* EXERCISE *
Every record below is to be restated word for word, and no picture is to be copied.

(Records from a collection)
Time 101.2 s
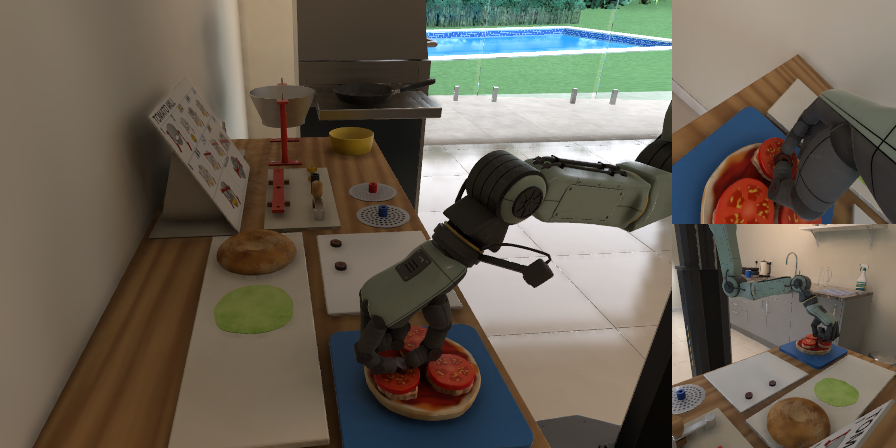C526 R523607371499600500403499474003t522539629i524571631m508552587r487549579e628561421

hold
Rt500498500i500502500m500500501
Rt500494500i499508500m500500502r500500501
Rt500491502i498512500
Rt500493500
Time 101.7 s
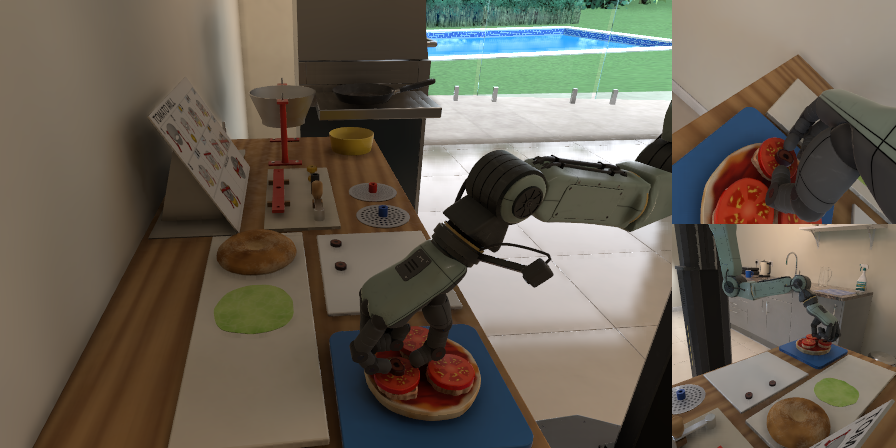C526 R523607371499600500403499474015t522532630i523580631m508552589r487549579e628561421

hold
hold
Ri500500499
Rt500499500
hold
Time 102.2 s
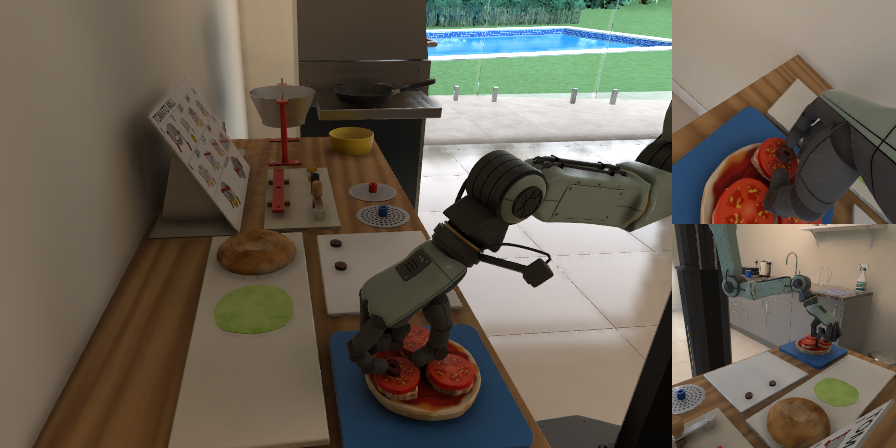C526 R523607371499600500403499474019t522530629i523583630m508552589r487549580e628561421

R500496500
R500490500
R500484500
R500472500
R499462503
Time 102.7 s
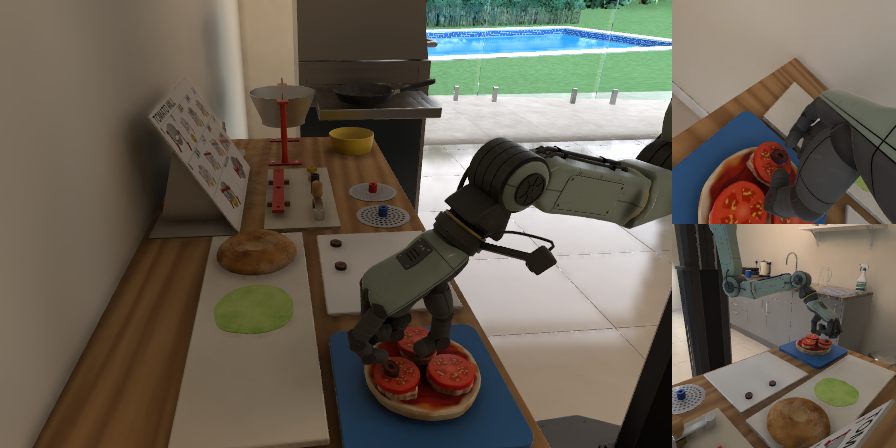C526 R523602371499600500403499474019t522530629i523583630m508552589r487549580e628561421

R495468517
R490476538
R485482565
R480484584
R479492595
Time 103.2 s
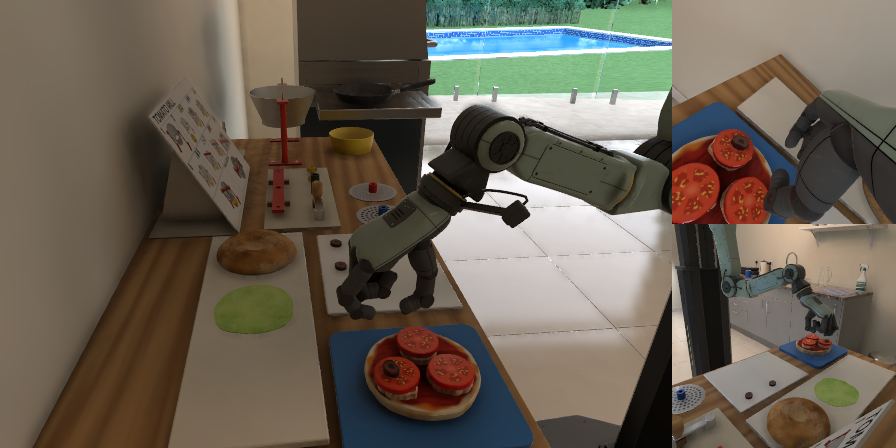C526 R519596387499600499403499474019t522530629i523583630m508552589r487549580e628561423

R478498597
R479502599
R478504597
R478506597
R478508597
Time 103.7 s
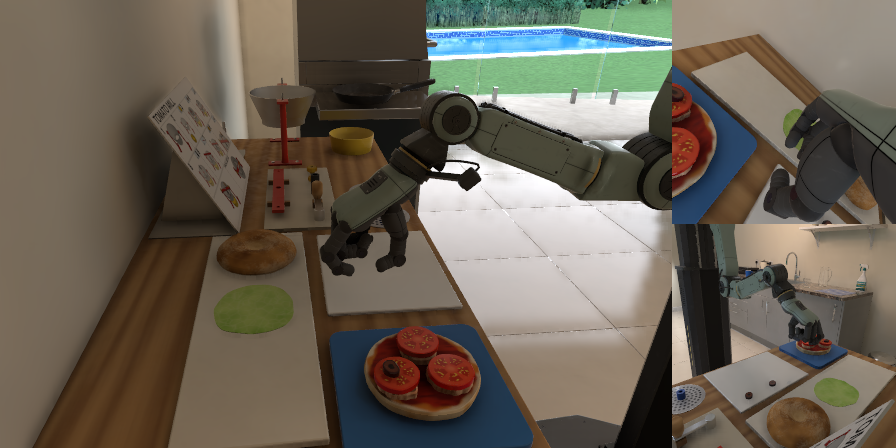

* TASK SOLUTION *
Time 101.2 s
C526 R523607371499600500403499474003t522539629i524571631m508552587r487549579e628561421

hold
Rt500498500i500502500m500500501
Rt500494500i499508500m500500502r500500501
Rt500491502i498512500
Rt500493500
Time 101.7 s
C526 R523607371499600500403499474015t522532630i523580631m508552589r487549579e628561421

hold
hold
Ri500500499
Rt500499500
hold
Time 102.2 s
C526 R523607371499600500403499474019t522530629i523583630m508552589r487549580e628561421

R500496500
R500490500
R500484500
R500472500
R499462503
Time 102.7 s
C526 R523602371499600500403499474019t522530629i523583630m508552589r487549580e628561421

R495468517
R490476538
R485482565
R480484584
R479492595
Time 103.2 s
C526 R519596387499600499403499474019t522530629i523583630m508552589r487549580e628561423

R478498597
R479502599
R478504597
R478506597
R478508597
Time 103.7 s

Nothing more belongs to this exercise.